There is a really good course on egghead that lets you build an intuition on these datatypes.

https://egghead.io/courses/professor-frisby-introduces-composable-functional-javascript

State is just one of many datatypes, and the "labels" like: Functor, Applicative and Monad are ways to describe properties about these datatypes.

Most of the datatypes used out there (Maybe, Either, Async (Future), State) abstract away or encapsulate some sort of effect, behavior or structure.

Maybe, for instance, is a way to represent disjunction (logical or) with the false side of the disjunction all mapping to a singleton type (like undefined or null).

The effect that State provides is the ability to either read from or modify a shared state.

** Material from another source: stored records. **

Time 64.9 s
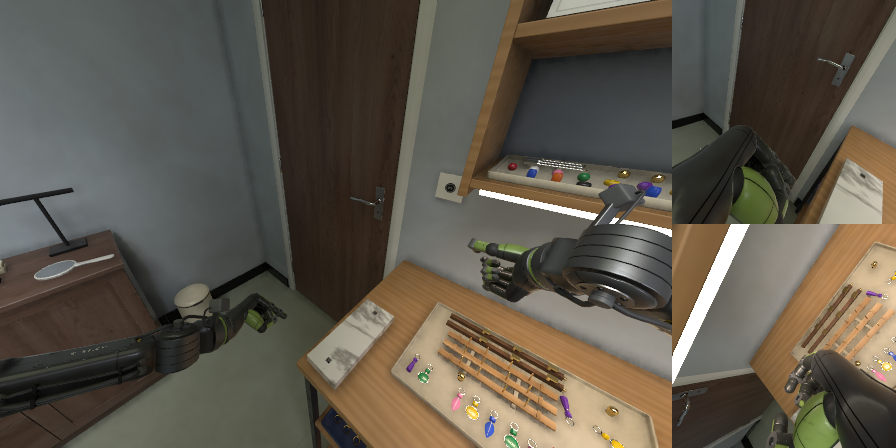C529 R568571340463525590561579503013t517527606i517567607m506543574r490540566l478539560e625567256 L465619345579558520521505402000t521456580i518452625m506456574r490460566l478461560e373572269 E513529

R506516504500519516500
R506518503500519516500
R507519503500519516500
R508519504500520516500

For us programmers/developers/etc, The fact that something is a Monad means that we have a way to combine the effects of (2) instances of that datatype. In JS (using the fantasy-land spec), this means that a datatype will have a chain method and an of static function on the constructor. So when we chain a function, it will combine the effects.

For something like Maybe, that may be thought of as nested ifs without else cases. For State, chaining allows use to combine multiple reads/writes to the provided state.

While that may make no sense now, it is something to keep in mind as you go through Brian's course.